The bill improves patient access to new dialysis drugs, CKD screening, and facility-based education while stabilizing provider payments, but does so by increasing Medicare spending and constraining payment flexibility — creating trade‑offs between access/quality and federal costs plus administrative and access risks if payments shift unfavorably.
Medicare beneficiaries receiving dialysis will have more reliable access to newly approved dialysis drugs because TDAPA payments are guaranteed for at least three years and a permanent post‑TDAPA add‑on is created, making coverage and reimbursement steadier.
Dialysis providers and facilities (hospitals, health systems) will receive higher and more predictable payments for dialysis services and for certain new drugs and education services, improving financial stability and reducing pressure on provider margins.
The bill ties payment updates to actual price changes and limits small, frequent adjustments (triggering only when forecast errors exceed 0.5 percentage points), which should reduce unpredictable, incremental payment swings for providers.
Taxpayers and the Medicare program face higher federal spending because the add‑on and separate payments are explicitly non‑budget neutral, which could increase Medicare Part B spending and put upward pressure on premiums or program solvency over time.
Narrowly defining 'renal dialysis services' risks excluding drugs for common comorbidities (e.g., diabetes, cardiovascular disease, cancer, obesity), which could shift costs or limit access to treatments important to many dialysis patients.
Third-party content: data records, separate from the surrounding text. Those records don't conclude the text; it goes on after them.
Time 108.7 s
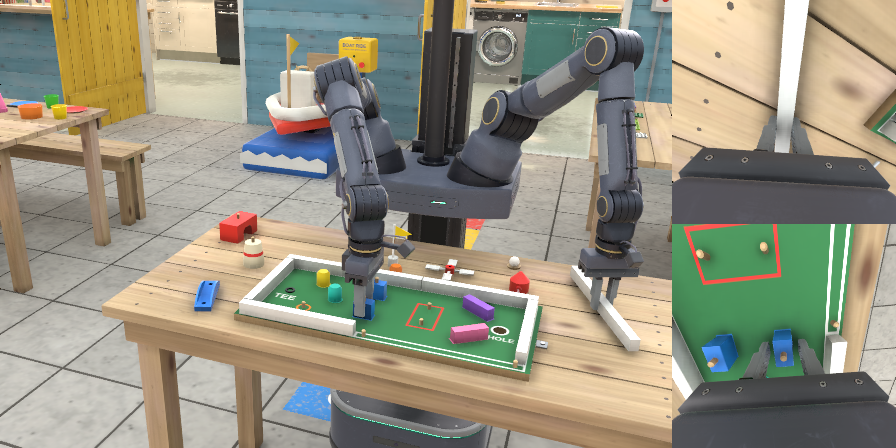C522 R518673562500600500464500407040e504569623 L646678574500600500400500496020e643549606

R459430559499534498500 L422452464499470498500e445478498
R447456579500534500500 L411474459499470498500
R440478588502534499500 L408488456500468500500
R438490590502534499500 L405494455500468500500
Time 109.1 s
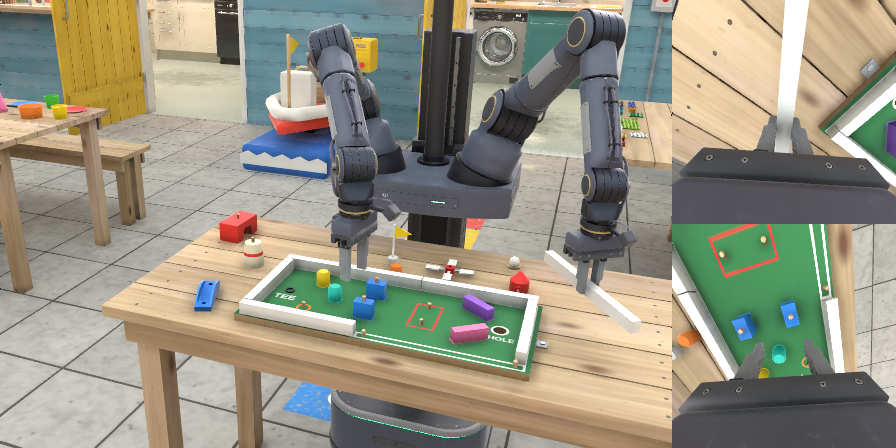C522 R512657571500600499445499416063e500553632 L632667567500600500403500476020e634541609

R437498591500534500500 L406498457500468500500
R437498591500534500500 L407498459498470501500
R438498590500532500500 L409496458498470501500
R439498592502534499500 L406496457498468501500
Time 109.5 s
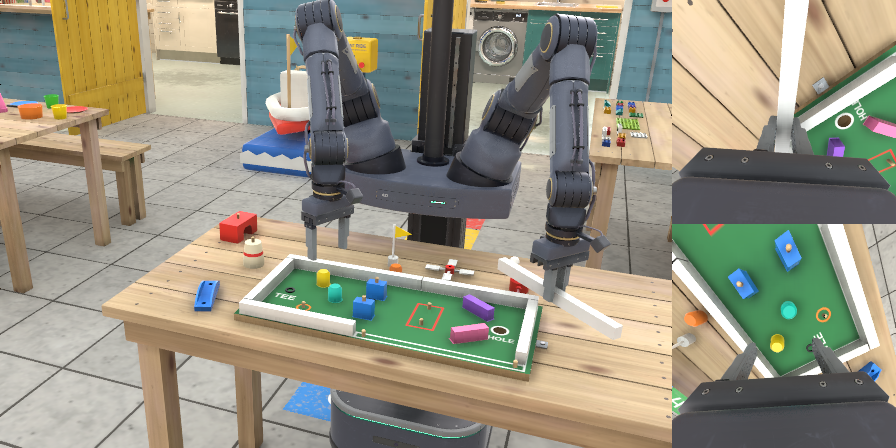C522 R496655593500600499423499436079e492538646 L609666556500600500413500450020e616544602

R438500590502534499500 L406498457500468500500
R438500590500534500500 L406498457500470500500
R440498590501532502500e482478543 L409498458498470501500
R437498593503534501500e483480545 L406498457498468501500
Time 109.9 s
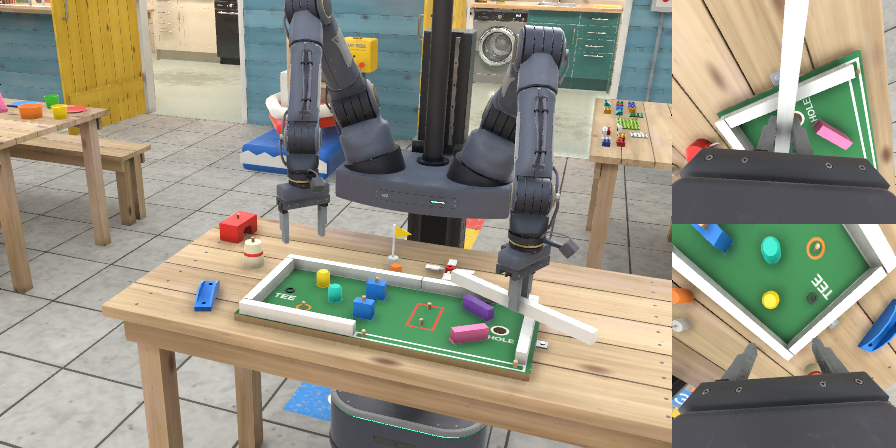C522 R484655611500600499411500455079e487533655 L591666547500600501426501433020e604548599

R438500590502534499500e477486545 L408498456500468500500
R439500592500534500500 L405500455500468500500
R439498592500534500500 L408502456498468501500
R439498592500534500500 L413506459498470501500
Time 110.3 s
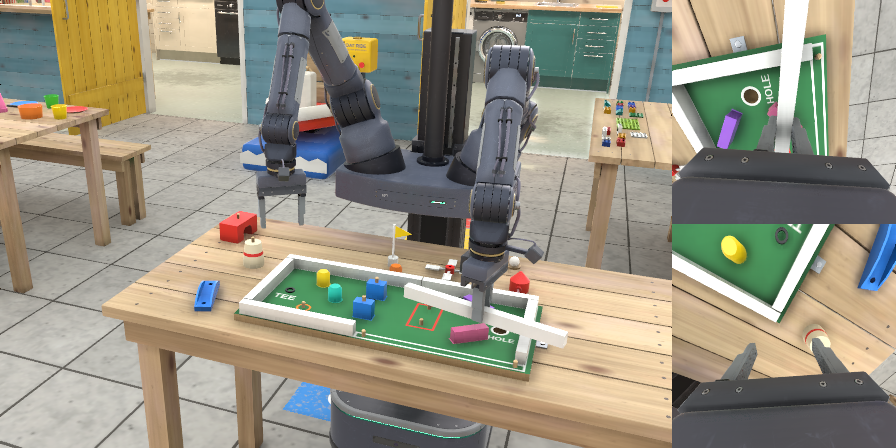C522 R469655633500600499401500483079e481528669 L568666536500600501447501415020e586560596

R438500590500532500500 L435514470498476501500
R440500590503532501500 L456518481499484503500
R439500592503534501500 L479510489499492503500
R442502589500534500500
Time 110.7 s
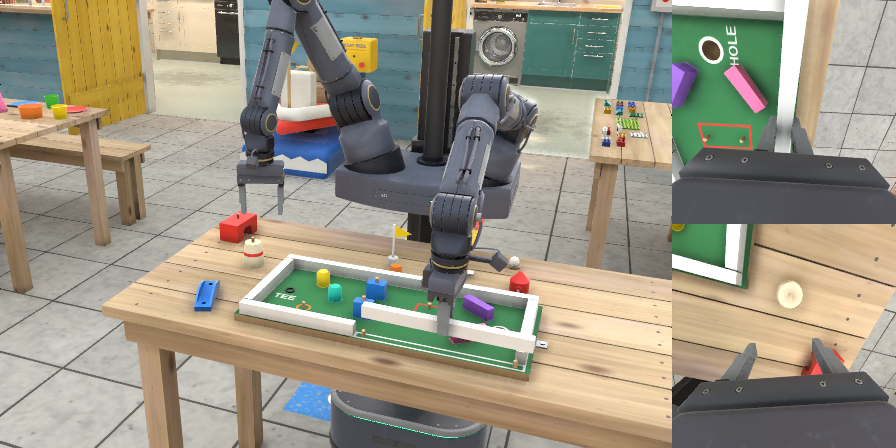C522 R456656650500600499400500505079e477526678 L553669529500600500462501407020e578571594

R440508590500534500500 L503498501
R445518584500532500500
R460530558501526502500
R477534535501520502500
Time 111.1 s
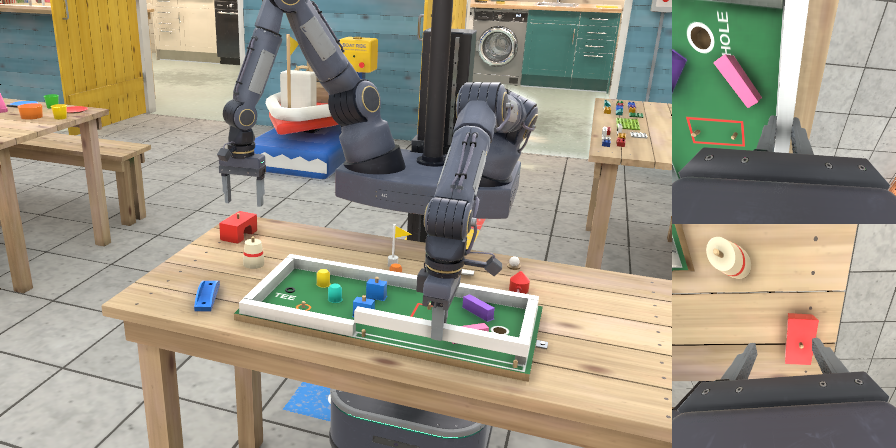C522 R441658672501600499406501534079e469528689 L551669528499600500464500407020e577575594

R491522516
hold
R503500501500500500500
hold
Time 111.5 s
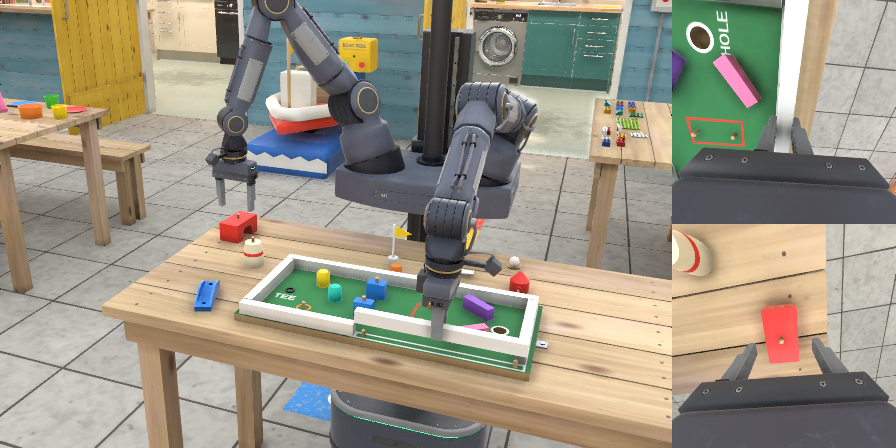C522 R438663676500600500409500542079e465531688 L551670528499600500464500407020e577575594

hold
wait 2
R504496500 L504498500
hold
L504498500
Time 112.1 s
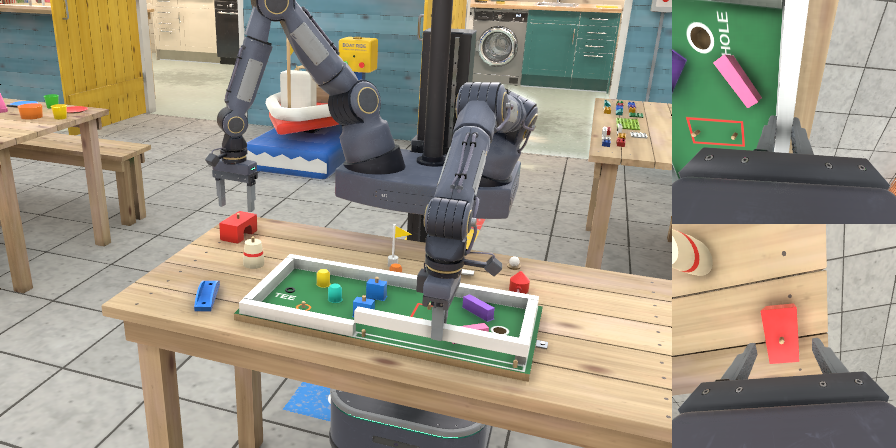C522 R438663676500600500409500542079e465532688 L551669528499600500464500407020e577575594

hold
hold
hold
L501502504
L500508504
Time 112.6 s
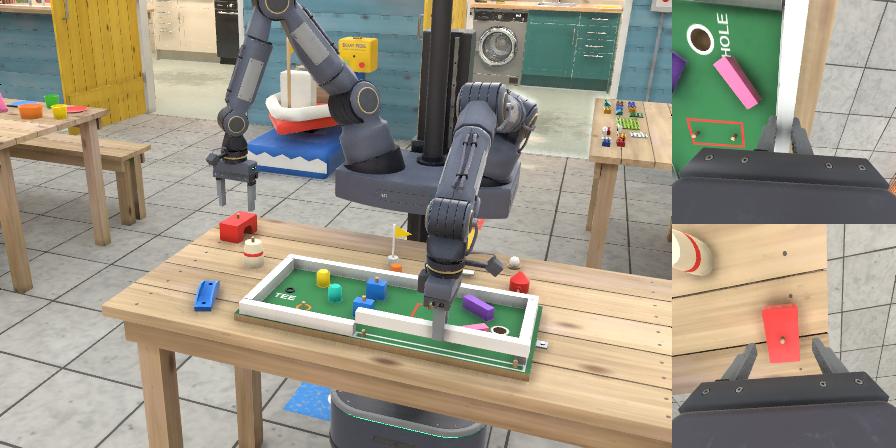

Mandating payment formulas and prohibiting case‑mix adjustments reduces CMS flexibility to tailor payments for patient complexity or local cost differences, potentially mispricing care for sicker or higher‑cost patient populations.
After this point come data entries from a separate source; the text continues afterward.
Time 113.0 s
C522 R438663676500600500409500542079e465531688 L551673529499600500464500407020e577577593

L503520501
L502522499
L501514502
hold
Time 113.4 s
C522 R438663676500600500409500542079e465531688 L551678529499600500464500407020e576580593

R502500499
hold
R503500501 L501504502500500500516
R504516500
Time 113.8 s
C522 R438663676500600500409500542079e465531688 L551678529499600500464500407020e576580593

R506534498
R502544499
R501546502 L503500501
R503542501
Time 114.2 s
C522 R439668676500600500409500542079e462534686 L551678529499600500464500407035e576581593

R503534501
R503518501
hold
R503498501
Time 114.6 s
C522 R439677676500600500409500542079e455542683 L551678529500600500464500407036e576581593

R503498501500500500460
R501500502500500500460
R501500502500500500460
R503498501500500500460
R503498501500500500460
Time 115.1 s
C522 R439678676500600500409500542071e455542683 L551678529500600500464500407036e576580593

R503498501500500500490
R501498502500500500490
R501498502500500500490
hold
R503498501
Based on analysis of 4 sections of legislative text.
Extends transitional add‑on payments and creates a permanent post‑TDAPA add‑on for qualifying dialysis drugs, adds CKD screening coverage, expands dialysis facility education, and adjusts ESRD payment update rules.
Introduced November 20, 2025 by Carol Devine Miller · Last progress November 20, 2025
Requires Medicare to extend transitional add-on payments and create a permanent add-on for certain new drugs and biologics used with renal dialysis, changes how dialysis payment updates are adjusted for forecasting errors, and adds Medicare coverage for chronic kidney disease (CKD) screening and expanded kidney disease education delivered by dialysis facilities. The bill sets effective dates (notably 2024 and 2026) and creates a new per-service post-transitional add-on payment formula that is non‑budget neutral, updates annual inflation indexing and forecasting rules, and directs CMS to implement billing modifiers and payment changes to accommodate these services.